Note: The HadoopCatalog requires that the underlying file system supports atomic rename.

  • Constructor Details

    • HadoopCatalog

      public HadoopCatalog()
    • HadoopCatalog

      public HadoopCatalog(org.apache.hadoop.conf.Configuration conf, String warehouseLocation)
      The constructor of the HadoopCatalog. It uses the passed location as its warehouse directory.
      Parameters:
      conf - The Hadoop configuration
      warehouseLocation - The location used as warehouse directory
  • Method Details

    • initialize

      public void initialize(String name, Map<String,String> properties)
      Description copied from interface: Catalog
      Initialize a catalog given a custom name and a map of catalog properties.

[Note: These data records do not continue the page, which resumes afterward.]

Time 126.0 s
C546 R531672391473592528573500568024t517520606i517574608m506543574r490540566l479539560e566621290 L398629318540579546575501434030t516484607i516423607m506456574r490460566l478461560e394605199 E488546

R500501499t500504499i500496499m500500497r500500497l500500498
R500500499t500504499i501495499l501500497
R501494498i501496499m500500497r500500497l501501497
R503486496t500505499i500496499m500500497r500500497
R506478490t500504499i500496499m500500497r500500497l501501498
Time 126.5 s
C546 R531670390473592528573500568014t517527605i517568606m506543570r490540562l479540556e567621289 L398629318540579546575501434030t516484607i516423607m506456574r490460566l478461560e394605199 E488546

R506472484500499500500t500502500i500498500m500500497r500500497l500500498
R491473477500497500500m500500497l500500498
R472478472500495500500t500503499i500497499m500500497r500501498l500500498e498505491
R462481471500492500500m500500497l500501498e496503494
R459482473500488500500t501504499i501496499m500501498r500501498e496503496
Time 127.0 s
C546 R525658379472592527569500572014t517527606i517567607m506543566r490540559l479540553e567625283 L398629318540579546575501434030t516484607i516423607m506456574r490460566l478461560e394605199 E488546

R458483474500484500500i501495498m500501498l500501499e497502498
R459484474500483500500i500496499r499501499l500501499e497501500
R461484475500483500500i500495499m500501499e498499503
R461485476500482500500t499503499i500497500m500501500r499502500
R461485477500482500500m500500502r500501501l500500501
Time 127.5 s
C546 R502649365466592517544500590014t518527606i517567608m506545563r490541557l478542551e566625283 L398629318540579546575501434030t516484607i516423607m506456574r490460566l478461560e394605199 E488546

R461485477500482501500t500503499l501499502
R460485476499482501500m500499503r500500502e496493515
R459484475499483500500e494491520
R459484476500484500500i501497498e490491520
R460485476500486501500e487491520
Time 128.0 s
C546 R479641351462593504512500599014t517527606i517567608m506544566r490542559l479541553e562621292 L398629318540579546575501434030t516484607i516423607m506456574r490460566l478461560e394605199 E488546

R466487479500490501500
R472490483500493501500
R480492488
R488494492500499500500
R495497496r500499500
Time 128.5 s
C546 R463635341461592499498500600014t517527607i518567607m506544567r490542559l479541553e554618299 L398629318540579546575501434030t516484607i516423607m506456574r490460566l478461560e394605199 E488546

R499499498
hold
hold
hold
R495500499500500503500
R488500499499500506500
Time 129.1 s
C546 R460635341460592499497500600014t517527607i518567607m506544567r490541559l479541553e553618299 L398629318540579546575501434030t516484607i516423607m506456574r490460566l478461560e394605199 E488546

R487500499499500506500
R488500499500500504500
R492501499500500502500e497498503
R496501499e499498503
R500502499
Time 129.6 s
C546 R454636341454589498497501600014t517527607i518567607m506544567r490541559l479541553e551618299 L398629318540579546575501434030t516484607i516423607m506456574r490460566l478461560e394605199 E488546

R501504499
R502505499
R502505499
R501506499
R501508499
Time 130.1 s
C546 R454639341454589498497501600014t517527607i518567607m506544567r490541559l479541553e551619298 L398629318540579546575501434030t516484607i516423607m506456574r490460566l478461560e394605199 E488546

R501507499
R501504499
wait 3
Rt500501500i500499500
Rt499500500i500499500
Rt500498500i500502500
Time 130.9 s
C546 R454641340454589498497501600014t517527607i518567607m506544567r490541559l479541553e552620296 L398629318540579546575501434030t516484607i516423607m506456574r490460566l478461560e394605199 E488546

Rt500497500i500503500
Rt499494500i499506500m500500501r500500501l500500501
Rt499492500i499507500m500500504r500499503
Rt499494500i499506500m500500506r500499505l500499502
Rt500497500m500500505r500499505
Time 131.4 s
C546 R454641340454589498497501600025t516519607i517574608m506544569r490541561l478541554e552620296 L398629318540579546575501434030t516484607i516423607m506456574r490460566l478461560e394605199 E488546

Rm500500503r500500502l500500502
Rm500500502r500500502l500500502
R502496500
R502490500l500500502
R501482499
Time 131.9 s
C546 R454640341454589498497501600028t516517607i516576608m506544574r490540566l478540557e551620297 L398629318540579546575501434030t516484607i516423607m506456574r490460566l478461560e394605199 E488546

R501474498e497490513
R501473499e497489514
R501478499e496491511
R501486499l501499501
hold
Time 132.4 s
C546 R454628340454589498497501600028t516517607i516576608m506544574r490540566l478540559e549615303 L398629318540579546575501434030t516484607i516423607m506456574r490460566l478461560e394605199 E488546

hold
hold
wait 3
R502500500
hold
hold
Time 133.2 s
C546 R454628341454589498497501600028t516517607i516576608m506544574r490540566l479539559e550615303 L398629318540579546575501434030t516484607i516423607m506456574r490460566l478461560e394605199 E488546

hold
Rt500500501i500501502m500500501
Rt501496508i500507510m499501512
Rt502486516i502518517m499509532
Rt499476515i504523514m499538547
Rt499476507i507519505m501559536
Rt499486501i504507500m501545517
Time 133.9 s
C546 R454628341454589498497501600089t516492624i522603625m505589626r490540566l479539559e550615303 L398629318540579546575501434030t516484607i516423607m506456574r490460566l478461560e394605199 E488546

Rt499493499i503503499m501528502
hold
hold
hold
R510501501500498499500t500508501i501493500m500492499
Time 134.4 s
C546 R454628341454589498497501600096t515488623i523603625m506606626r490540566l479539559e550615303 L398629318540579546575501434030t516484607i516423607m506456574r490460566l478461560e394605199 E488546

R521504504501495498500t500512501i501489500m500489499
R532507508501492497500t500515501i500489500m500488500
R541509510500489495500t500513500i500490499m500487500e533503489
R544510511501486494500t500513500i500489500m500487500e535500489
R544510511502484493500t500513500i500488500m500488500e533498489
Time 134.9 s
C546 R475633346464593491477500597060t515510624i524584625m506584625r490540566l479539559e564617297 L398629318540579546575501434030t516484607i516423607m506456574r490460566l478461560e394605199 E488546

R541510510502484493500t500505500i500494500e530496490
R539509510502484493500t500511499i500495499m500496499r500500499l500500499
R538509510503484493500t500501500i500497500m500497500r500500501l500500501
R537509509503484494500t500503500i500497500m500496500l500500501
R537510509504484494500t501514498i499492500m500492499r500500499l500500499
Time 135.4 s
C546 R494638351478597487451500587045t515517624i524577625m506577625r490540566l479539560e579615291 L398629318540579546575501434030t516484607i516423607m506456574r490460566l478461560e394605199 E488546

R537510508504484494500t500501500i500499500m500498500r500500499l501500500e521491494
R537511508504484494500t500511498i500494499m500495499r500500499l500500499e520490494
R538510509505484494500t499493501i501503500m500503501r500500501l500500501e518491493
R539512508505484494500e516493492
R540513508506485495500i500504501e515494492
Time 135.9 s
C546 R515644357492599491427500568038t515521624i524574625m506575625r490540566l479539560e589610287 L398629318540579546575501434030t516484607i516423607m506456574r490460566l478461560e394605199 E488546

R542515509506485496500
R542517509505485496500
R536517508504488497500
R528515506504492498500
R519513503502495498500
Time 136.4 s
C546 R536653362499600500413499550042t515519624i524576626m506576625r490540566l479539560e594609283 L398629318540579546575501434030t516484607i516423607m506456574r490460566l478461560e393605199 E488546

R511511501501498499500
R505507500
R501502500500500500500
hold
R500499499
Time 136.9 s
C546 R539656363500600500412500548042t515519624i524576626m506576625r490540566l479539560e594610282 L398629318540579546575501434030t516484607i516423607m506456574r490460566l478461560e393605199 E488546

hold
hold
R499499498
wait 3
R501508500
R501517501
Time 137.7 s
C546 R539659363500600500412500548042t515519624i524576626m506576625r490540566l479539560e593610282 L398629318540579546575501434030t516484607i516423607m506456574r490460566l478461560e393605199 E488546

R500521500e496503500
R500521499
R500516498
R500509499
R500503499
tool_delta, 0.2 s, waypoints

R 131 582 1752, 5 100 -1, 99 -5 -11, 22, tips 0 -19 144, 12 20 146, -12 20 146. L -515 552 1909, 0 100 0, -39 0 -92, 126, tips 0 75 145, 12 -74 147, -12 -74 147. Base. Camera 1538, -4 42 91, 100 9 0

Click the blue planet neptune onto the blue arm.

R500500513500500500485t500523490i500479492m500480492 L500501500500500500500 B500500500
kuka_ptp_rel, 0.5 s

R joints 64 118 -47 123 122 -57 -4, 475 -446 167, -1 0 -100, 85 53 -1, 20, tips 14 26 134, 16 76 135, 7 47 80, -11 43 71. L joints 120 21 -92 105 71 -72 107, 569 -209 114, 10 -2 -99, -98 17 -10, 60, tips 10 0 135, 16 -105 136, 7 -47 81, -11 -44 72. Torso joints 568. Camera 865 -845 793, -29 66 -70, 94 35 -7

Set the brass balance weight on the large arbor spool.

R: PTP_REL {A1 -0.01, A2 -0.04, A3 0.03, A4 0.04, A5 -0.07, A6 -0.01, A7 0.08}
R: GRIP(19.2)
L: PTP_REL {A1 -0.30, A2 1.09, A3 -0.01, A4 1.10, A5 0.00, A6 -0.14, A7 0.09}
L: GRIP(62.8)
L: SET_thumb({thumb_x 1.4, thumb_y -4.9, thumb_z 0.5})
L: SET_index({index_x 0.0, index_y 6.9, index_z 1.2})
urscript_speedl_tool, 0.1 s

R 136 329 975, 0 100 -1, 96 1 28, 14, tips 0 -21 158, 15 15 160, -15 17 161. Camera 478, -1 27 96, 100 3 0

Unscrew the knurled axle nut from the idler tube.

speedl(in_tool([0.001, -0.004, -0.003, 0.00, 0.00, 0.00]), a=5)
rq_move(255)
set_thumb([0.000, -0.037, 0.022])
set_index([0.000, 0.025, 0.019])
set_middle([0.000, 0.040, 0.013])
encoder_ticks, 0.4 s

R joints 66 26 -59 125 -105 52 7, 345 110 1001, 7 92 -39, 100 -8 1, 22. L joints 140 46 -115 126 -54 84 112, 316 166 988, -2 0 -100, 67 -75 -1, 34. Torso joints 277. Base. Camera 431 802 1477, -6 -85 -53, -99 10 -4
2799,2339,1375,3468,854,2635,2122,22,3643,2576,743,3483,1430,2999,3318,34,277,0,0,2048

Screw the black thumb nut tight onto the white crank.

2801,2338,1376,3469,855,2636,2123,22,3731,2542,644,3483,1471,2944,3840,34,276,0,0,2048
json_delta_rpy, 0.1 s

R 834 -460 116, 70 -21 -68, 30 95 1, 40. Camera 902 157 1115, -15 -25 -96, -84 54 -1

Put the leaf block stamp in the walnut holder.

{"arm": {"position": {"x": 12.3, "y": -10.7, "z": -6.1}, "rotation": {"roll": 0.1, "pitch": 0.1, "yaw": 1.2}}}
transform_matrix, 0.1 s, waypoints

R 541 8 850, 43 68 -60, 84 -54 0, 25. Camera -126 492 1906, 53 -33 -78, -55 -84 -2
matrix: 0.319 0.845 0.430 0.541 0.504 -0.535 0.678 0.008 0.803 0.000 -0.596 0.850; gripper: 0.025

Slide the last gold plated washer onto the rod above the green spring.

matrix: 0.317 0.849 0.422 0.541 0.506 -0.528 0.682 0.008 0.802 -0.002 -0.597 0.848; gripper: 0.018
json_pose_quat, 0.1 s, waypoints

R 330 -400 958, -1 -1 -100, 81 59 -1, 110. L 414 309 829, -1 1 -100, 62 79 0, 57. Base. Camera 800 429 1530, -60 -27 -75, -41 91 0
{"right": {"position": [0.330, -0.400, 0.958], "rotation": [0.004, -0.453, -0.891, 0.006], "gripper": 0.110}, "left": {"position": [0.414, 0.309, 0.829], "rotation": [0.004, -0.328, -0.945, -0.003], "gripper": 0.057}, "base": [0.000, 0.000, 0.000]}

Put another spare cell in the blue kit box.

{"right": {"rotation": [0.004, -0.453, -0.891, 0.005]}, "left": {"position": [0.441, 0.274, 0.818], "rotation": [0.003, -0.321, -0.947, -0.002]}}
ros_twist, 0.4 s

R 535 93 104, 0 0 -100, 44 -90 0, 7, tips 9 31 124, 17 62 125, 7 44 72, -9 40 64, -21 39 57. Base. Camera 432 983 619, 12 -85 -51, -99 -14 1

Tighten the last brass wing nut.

      A custom Catalog implementation must have a no-arg constructor. A compute engine like Spark or Flink will first initialize the catalog without any arguments, and then call this method to complete catalog initialization with properties passed into the engine.

      Specified by:
      initialize in interface Catalog
      Parameters:
      name - a custom name for the catalog
      properties - catalog properties
    • name

      public String name()
      Description copied from interface: Catalog
      Return the name for this catalog.
      Specified by:
      name in interface Catalog
      Returns:
      this catalog's name
    • listTables

      public List<TableIdentifier> listTables(Namespace namespace)
      Description copied from interface: Catalog
      Return all the identifiers under this namespace.
      Specified by:
      listTables in interface Catalog
      Parameters:
      namespace - a namespace
      Returns:
      a list of identifiers for tables
    • isValidIdentifier

      protected boolean isValidIdentifier(TableIdentifier identifier)
      Overrides:
      isValidIdentifier in class BaseMetastoreCatalog
    • newTableOps

      protected TableOperations newTableOps(TableIdentifier identifier)
      Specified by:
      newTableOps in class BaseMetastoreCatalog
    • defaultWarehouseLocation

      protected String defaultWarehouseLocation(TableIdentifier tableIdentifier)
      Specified by:
      defaultWarehouseLocation in class BaseMetastoreCatalog
    • dropTable

      public boolean dropTable(TableIdentifier identifier, boolean purge)
      Description copied from interface: Catalog
      Drop a table; optionally delete data and metadata files.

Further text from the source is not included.